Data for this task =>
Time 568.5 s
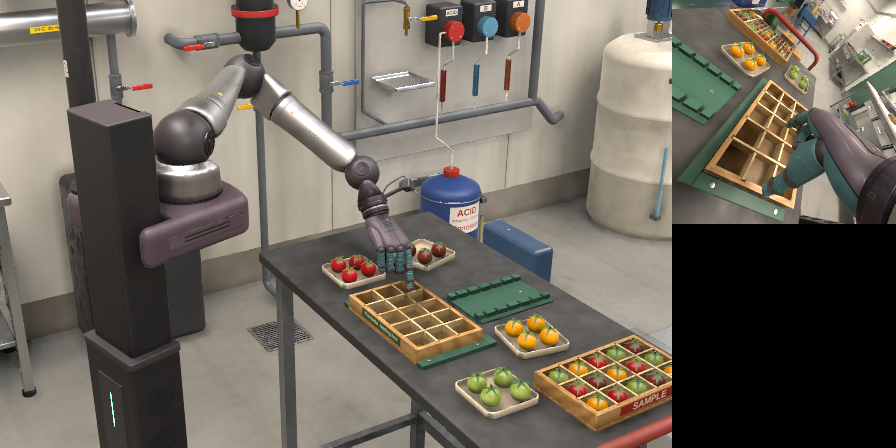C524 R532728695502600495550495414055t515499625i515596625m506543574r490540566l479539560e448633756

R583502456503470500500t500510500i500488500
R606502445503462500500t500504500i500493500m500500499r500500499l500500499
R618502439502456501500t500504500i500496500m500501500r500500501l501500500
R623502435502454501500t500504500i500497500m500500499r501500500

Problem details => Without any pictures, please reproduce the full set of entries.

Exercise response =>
Time 568.5 s
C524 R532728695502600495550495414055t515499625i515596625m506543574r490540566l479539560e448633756

R583502456503470500500t500510500i500488500
R606502445503462500500t500504500i500493500m500500499r500500499l500500499
R618502439502456501500t500504500i500496500m500501500r500500501l501500500
R623502435502454501500t500504500i500497500m500500499r501500500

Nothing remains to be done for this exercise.